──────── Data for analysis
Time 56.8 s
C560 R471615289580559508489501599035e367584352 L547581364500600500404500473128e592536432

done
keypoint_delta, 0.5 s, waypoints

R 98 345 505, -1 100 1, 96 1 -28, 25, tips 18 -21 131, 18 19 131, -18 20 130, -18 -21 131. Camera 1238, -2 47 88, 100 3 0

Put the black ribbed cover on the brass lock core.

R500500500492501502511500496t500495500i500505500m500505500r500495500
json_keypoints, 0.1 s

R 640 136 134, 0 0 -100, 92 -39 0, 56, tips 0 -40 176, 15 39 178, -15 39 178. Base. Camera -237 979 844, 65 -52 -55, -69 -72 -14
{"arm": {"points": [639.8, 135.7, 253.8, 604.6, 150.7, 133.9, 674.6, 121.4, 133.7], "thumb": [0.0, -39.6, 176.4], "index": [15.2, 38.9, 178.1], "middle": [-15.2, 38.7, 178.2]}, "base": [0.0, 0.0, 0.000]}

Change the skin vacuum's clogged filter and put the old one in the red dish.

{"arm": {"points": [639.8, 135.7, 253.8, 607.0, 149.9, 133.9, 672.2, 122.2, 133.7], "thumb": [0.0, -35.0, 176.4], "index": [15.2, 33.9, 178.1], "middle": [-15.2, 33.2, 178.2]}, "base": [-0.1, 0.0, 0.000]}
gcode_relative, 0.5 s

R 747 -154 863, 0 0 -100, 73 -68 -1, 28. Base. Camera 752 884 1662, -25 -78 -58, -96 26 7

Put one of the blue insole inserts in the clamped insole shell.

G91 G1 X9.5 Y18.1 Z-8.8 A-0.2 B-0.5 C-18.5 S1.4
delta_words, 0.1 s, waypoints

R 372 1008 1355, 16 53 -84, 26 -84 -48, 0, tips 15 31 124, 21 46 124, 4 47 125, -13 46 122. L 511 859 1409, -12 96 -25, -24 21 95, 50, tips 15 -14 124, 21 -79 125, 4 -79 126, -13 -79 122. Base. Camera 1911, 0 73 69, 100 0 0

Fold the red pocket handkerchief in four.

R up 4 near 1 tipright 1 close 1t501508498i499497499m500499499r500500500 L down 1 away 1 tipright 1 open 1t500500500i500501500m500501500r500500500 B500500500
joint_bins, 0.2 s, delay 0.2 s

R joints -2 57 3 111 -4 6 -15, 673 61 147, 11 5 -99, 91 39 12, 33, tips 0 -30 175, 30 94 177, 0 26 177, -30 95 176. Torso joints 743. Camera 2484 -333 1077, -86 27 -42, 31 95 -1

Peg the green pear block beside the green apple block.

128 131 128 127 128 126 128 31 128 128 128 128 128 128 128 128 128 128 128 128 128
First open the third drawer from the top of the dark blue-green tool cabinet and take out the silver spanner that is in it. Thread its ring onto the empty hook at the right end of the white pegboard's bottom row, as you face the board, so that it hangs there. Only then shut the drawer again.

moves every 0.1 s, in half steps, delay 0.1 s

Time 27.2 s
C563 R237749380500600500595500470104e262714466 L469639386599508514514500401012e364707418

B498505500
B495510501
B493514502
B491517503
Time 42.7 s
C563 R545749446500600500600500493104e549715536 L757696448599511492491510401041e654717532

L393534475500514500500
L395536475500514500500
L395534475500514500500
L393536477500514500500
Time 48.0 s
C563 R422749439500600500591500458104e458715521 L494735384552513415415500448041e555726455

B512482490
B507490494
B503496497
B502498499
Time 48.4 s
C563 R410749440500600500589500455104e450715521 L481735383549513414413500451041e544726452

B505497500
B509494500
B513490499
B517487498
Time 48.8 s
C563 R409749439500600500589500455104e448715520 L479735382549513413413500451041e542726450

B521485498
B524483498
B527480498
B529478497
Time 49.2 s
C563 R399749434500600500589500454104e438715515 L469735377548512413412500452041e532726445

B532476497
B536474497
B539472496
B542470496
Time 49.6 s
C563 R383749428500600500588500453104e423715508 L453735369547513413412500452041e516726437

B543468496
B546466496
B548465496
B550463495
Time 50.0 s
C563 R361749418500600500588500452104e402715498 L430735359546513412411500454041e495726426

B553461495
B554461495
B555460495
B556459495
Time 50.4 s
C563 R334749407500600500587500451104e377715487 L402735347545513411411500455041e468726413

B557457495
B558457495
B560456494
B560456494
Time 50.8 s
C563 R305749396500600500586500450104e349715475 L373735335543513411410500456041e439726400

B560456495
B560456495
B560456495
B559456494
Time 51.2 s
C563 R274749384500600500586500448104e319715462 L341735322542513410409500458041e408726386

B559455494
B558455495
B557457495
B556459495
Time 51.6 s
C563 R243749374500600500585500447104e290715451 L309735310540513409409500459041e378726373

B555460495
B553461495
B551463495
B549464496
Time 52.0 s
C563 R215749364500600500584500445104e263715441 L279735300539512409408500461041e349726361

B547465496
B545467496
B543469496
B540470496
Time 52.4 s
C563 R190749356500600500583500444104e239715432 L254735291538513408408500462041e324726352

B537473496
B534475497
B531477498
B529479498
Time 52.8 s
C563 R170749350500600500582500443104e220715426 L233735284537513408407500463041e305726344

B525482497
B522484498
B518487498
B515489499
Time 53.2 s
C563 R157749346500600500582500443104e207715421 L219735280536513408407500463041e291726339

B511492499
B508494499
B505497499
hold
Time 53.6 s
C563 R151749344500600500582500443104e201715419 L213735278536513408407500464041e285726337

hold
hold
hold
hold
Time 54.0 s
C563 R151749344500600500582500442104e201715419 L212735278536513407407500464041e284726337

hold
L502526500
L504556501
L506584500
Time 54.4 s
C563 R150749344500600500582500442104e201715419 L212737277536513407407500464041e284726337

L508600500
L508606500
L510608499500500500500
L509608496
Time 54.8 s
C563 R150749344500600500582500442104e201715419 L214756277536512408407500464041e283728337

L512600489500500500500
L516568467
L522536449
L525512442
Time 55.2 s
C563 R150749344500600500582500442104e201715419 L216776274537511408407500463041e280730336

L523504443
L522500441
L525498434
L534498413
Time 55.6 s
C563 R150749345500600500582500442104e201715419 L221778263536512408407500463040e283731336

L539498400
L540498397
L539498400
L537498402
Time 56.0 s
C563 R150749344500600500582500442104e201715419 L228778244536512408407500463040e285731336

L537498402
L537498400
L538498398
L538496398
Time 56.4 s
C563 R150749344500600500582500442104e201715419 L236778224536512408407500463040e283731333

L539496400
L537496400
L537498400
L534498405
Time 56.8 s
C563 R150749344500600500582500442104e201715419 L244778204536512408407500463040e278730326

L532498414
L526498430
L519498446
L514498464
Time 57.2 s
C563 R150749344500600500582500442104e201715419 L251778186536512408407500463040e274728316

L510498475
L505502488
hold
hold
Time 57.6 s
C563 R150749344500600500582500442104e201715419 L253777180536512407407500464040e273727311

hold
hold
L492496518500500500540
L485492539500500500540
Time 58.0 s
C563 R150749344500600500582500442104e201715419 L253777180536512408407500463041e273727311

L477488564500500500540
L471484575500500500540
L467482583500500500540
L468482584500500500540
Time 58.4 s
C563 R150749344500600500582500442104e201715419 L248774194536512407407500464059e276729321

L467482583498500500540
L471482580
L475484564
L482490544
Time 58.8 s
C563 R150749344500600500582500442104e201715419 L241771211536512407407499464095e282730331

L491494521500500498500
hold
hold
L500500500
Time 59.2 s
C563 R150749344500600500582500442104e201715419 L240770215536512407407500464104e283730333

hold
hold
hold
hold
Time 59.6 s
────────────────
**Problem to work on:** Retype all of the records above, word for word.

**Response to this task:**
Time 56.8 s
C560 R471615289580559508489501599035e367584352 L547581364500600500404500473128e592536432

done
keypoint_delta, 0.5 s, waypoints

R 98 345 505, -1 100 1, 96 1 -28, 25, tips 18 -21 131, 18 19 131, -18 20 130, -18 -21 131. Camera 1238, -2 47 88, 100 3 0

Put the black ribbed cover on the brass lock core.

R500500500492501502511500496t500495500i500505500m500505500r500495500
json_keypoints, 0.1 s

R 640 136 134, 0 0 -100, 92 -39 0, 56, tips 0 -40 176, 15 39 178, -15 39 178. Base. Camera -237 979 844, 65 -52 -55, -69 -72 -14
{"arm": {"points": [639.8, 135.7, 253.8, 604.6, 150.7, 133.9, 674.6, 121.4, 133.7], "thumb": [0.0, -39.6, 176.4], "index": [15.2, 38.9, 178.1], "middle": [-15.2, 38.7, 178.2]}, "base": [0.0, 0.0, 0.000]}

Change the skin vacuum's clogged filter and put the old one in the red dish.

{"arm": {"points": [639.8, 135.7, 253.8, 607.0, 149.9, 133.9, 672.2, 122.2, 133.7], "thumb": [0.0, -35.0, 176.4], "index": [15.2, 33.9, 178.1], "middle": [-15.2, 33.2, 178.2]}, "base": [-0.1, 0.0, 0.000]}
gcode_relative, 0.5 s

R 747 -154 863, 0 0 -100, 73 -68 -1, 28. Base. Camera 752 884 1662, -25 -78 -58, -96 26 7

Put one of the blue insole inserts in the clamped insole shell.

G91 G1 X9.5 Y18.1 Z-8.8 A-0.2 B-0.5 C-18.5 S1.4
delta_words, 0.1 s, waypoints

R 372 1008 1355, 16 53 -84, 26 -84 -48, 0, tips 15 31 124, 21 46 124, 4 47 125, -13 46 122. L 511 859 1409, -12 96 -25, -24 21 95, 50, tips 15 -14 124, 21 -79 125, 4 -79 126, -13 -79 122. Base. Camera 1911, 0 73 69, 100 0 0

Fold the red pocket handkerchief in four.

R up 4 near 1 tipright 1 close 1t501508498i499497499m500499499r500500500 L down 1 away 1 tipright 1 open 1t500500500i500501500m500501500r500500500 B500500500
joint_bins, 0.2 s, delay 0.2 s

R joints -2 57 3 111 -4 6 -15, 673 61 147, 11 5 -99, 91 39 12, 33, tips 0 -30 175, 30 94 177, 0 26 177, -30 95 176. Torso joints 743. Camera 2484 -333 1077, -86 27 -42, 31 95 -1

Peg the green pear block beside the green apple block.

128 131 128 127 128 126 128 31 128 128 128 128 128 128 128 128 128 128 128 128 128
First open the third drawer from the top of the dark blue-green tool cabinet and take out the silver spanner that is in it. Thread its ring onto the empty hook at the right end of the white pegboard's bottom row, as you face the board, so that it hangs there. Only then shut the drawer again.

moves every 0.1 s, in half steps, delay 0.1 s

Time 27.2 s
C563 R237749380500600500595500470104e262714466 L469639386599508514514500401012e364707418

B498505500
B495510501
B493514502
B491517503
Time 42.7 s
C563 R545749446500600500600500493104e549715536 L757696448599511492491510401041e654717532

L393534475500514500500
L395536475500514500500
L395534475500514500500
L393536477500514500500
Time 48.0 s
C563 R422749439500600500591500458104e458715521 L494735384552513415415500448041e555726455

B512482490
B507490494
B503496497
B502498499
Time 48.4 s
C563 R410749440500600500589500455104e450715521 L481735383549513414413500451041e544726452

B505497500
B509494500
B513490499
B517487498
Time 48.8 s
C563 R409749439500600500589500455104e448715520 L479735382549513413413500451041e542726450

B521485498
B524483498
B527480498
B529478497
Time 49.2 s
C563 R399749434500600500589500454104e438715515 L469735377548512413412500452041e532726445

B532476497
B536474497
B539472496
B542470496
Time 49.6 s
C563 R383749428500600500588500453104e423715508 L453735369547513413412500452041e516726437

B543468496
B546466496
B548465496
B550463495
Time 50.0 s
C563 R361749418500600500588500452104e402715498 L430735359546513412411500454041e495726426

B553461495
B554461495
B555460495
B556459495
Time 50.4 s
C563 R334749407500600500587500451104e377715487 L402735347545513411411500455041e468726413

B557457495
B558457495
B560456494
B560456494
Time 50.8 s
C563 R305749396500600500586500450104e349715475 L373735335543513411410500456041e439726400

B560456495
B560456495
B560456495
B559456494
Time 51.2 s
C563 R274749384500600500586500448104e319715462 L341735322542513410409500458041e408726386

B559455494
B558455495
B557457495
B556459495
Time 51.6 s
C563 R243749374500600500585500447104e290715451 L309735310540513409409500459041e378726373

B555460495
B553461495
B551463495
B549464496
Time 52.0 s
C563 R215749364500600500584500445104e263715441 L279735300539512409408500461041e349726361

B547465496
B545467496
B543469496
B540470496
Time 52.4 s
C563 R190749356500600500583500444104e239715432 L254735291538513408408500462041e324726352

B537473496
B534475497
B531477498
B529479498
Time 52.8 s
C563 R170749350500600500582500443104e220715426 L233735284537513408407500463041e305726344

B525482497
B522484498
B518487498
B515489499
Time 53.2 s
C563 R157749346500600500582500443104e207715421 L219735280536513408407500463041e291726339

B511492499
B508494499
B505497499
hold
Time 53.6 s
C563 R151749344500600500582500443104e201715419 L213735278536513408407500464041e285726337

hold
hold
hold
hold
Time 54.0 s
C563 R151749344500600500582500442104e201715419 L212735278536513407407500464041e284726337

hold
L502526500
L504556501
L506584500
Time 54.4 s
C563 R150749344500600500582500442104e201715419 L212737277536513407407500464041e284726337

L508600500
L508606500
L510608499500500500500
L509608496
Time 54.8 s
C563 R150749344500600500582500442104e201715419 L214756277536512408407500464041e283728337

L512600489500500500500
L516568467
L522536449
L525512442
Time 55.2 s
C563 R150749344500600500582500442104e201715419 L216776274537511408407500463041e280730336

L523504443
L522500441
L525498434
L534498413
Time 55.6 s
C563 R150749345500600500582500442104e201715419 L221778263536512408407500463040e283731336

L539498400
L540498397
L539498400
L537498402
Time 56.0 s
C563 R150749344500600500582500442104e201715419 L228778244536512408407500463040e285731336

L537498402
L537498400
L538498398
L538496398
Time 56.4 s
C563 R150749344500600500582500442104e201715419 L236778224536512408407500463040e283731333

L539496400
L537496400
L537498400
L534498405
Time 56.8 s
C563 R150749344500600500582500442104e201715419 L244778204536512408407500463040e278730326

L532498414
L526498430
L519498446
L514498464
Time 57.2 s
C563 R150749344500600500582500442104e201715419 L251778186536512408407500463040e274728316

L510498475
L505502488
hold
hold
Time 57.6 s
C563 R150749344500600500582500442104e201715419 L253777180536512407407500464040e273727311

hold
hold
L492496518500500500540
L485492539500500500540
Time 58.0 s
C563 R150749344500600500582500442104e201715419 L253777180536512408407500463041e273727311

L477488564500500500540
L471484575500500500540
L467482583500500500540
L468482584500500500540
Time 58.4 s
C563 R150749344500600500582500442104e201715419 L248774194536512407407500464059e276729321

L467482583498500500540
L471482580
L475484564
L482490544
Time 58.8 s
C563 R150749344500600500582500442104e201715419 L241771211536512407407499464095e282730331

L491494521500500498500
hold
hold
L500500500
Time 59.2 s
C563 R150749344500600500582500442104e201715419 L240770215536512407407500464104e283730333

hold
hold
hold
hold
Time 59.6 s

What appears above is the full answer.